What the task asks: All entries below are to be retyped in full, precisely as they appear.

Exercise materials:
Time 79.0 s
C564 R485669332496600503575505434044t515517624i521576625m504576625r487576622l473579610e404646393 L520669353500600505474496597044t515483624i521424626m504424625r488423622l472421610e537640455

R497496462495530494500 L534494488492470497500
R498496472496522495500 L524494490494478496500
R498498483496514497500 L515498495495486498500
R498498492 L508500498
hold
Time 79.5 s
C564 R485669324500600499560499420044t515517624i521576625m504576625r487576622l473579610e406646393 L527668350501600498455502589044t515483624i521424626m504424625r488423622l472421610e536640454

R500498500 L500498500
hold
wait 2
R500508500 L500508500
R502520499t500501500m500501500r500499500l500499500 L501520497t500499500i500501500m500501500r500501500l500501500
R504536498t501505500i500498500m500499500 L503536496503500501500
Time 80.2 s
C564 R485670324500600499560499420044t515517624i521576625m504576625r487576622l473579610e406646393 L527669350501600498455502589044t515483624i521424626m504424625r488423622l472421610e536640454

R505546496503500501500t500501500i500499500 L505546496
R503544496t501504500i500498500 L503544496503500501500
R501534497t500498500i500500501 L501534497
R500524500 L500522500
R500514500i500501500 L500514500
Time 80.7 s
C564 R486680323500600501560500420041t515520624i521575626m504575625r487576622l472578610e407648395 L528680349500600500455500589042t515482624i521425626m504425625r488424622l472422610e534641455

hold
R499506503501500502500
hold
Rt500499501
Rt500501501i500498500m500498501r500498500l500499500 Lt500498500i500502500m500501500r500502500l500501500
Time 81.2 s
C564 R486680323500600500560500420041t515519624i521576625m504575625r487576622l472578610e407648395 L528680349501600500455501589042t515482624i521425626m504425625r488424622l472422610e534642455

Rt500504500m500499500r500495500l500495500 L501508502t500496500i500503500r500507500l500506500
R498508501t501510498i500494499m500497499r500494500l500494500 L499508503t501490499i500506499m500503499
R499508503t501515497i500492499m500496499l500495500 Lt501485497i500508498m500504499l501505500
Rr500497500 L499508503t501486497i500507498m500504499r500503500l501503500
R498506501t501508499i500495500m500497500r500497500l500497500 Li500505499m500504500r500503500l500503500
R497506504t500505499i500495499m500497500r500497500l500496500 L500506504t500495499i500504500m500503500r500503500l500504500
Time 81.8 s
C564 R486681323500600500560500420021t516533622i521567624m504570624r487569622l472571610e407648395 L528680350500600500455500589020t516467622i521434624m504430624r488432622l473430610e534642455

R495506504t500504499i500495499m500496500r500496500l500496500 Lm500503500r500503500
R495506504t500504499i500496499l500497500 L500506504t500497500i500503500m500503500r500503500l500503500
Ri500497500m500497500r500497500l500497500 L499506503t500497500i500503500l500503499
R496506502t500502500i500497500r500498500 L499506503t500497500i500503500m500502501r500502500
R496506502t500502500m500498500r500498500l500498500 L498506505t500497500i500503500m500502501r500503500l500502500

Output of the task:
Time 79.0 s
C564 R485669332496600503575505434044t515517624i521576625m504576625r487576622l473579610e404646393 L520669353500600505474496597044t515483624i521424626m504424625r488423622l472421610e537640455

R497496462495530494500 L534494488492470497500
R498496472496522495500 L524494490494478496500
R498498483496514497500 L515498495495486498500
R498498492 L508500498
hold
Time 79.5 s
C564 R485669324500600499560499420044t515517624i521576625m504576625r487576622l473579610e406646393 L527668350501600498455502589044t515483624i521424626m504424625r488423622l472421610e536640454

R500498500 L500498500
hold
wait 2
R500508500 L500508500
R502520499t500501500m500501500r500499500l500499500 L501520497t500499500i500501500m500501500r500501500l500501500
R504536498t501505500i500498500m500499500 L503536496503500501500
Time 80.2 s
C564 R485670324500600499560499420044t515517624i521576625m504576625r487576622l473579610e406646393 L527669350501600498455502589044t515483624i521424626m504424625r488423622l472421610e536640454

R505546496503500501500t500501500i500499500 L505546496
R503544496t501504500i500498500 L503544496503500501500
R501534497t500498500i500500501 L501534497
R500524500 L500522500
R500514500i500501500 L500514500
Time 80.7 s
C564 R486680323500600501560500420041t515520624i521575626m504575625r487576622l472578610e407648395 L528680349500600500455500589042t515482624i521425626m504425625r488424622l472422610e534641455

hold
R499506503501500502500
hold
Rt500499501
Rt500501501i500498500m500498501r500498500l500499500 Lt500498500i500502500m500501500r500502500l500501500
Time 81.2 s
C564 R486680323500600500560500420041t515519624i521576625m504575625r487576622l472578610e407648395 L528680349501600500455501589042t515482624i521425626m504425625r488424622l472422610e534642455

Rt500504500m500499500r500495500l500495500 L501508502t500496500i500503500r500507500l500506500
R498508501t501510498i500494499m500497499r500494500l500494500 L499508503t501490499i500506499m500503499
R499508503t501515497i500492499m500496499l500495500 Lt501485497i500508498m500504499l501505500
Rr500497500 L499508503t501486497i500507498m500504499r500503500l501503500
R498506501t501508499i500495500m500497500r500497500l500497500 Li500505499m500504500r500503500l500503500
R497506504t500505499i500495499m500497500r500497500l500496500 L500506504t500495499i500504500m500503500r500503500l500504500
Time 81.8 s
C564 R486681323500600500560500420021t516533622i521567624m504570624r487569622l472571610e407648395 L528680350500600500455500589020t516467622i521434624m504430624r488432622l473430610e534642455

R495506504t500504499i500495499m500496500r500496500l500496500 Lm500503500r500503500
R495506504t500504499i500496499l500497500 L500506504t500497500i500503500m500503500r500503500l500503500
Ri500497500m500497500r500497500l500497500 L499506503t500497500i500503500l500503499
R496506502t500502500i500497500r500498500 L499506503t500497500i500503500m500502501r500502500
R496506502t500502500m500498500r500498500l500498500 L498506505t500497500i500503500m500502501r500503500l500502500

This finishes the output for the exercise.